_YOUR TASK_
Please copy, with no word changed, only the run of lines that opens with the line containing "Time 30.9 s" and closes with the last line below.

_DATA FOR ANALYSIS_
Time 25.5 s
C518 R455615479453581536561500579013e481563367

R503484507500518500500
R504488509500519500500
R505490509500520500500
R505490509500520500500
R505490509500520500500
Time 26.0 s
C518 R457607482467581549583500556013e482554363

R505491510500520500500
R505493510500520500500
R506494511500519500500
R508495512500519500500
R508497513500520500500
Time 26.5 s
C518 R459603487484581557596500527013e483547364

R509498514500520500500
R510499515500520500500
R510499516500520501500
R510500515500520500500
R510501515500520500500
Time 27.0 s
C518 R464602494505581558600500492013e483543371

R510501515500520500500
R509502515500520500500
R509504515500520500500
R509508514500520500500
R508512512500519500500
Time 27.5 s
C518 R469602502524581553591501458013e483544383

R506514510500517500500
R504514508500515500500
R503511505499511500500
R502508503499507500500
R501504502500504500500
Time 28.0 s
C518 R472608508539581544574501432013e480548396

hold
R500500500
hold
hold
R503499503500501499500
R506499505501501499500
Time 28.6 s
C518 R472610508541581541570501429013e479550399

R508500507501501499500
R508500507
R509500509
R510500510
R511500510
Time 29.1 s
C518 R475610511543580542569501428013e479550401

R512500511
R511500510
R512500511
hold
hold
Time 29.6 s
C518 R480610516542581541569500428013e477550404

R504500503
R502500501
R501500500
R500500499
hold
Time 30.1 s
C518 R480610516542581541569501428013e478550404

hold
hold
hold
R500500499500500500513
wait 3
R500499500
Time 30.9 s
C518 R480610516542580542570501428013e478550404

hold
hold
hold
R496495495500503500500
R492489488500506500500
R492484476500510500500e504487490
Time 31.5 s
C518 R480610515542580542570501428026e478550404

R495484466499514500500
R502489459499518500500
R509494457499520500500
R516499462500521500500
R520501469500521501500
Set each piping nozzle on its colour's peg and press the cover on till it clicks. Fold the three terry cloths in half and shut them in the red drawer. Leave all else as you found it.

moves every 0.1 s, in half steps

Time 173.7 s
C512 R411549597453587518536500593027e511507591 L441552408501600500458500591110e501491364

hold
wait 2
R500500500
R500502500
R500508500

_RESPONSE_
Time 30.9 s
C518 R480610516542580542570501428013e478550404

hold
hold
hold
R496495495500503500500
R492489488500506500500
R492484476500510500500e504487490
Time 31.5 s
C518 R480610515542580542570501428026e478550404

R495484466499514500500
R502489459499518500500
R509494457499520500500
R516499462500521500500
R520501469500521501500
Set each piping nozzle on its colour's peg and press the cover on till it clicks. Fold the three terry cloths in half and shut them in the red drawer. Leave all else as you found it.

moves every 0.1 s, in half steps

Time 173.7 s
C512 R411549597453587518536500593027e511507591 L441552408501600500458500591110e501491364

hold
wait 2
R500500500
R500502500
R500508500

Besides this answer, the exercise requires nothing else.